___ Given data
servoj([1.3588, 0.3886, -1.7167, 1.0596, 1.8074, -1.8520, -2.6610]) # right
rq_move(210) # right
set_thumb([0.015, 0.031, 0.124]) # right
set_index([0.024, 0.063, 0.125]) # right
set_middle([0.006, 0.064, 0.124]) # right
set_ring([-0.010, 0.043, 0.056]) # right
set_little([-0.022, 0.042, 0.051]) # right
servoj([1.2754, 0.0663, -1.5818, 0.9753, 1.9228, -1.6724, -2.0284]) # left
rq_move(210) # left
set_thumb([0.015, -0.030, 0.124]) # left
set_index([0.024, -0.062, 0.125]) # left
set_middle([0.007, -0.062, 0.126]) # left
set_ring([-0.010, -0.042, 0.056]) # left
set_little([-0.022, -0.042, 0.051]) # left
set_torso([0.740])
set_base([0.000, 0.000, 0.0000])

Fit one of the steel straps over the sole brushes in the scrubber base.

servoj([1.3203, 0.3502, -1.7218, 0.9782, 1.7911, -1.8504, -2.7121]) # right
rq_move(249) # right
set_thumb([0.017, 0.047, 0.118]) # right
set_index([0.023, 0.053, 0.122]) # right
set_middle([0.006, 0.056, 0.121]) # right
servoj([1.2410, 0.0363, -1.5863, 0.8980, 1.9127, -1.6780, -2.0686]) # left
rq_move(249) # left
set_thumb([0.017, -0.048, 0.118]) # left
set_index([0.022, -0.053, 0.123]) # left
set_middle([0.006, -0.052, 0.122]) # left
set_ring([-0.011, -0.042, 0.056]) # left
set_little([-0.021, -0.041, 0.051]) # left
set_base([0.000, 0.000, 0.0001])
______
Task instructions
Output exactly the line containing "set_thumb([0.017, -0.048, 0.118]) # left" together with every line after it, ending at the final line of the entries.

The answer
set_thumb([0.017, -0.048, 0.118]) # left
set_index([0.022, -0.053, 0.123]) # left
set_middle([0.006, -0.052, 0.122]) # left
set_ring([-0.011, -0.042, 0.056]) # left
set_little([-0.021, -0.041, 0.051]) # left
set_base([0.000, 0.000, 0.0001])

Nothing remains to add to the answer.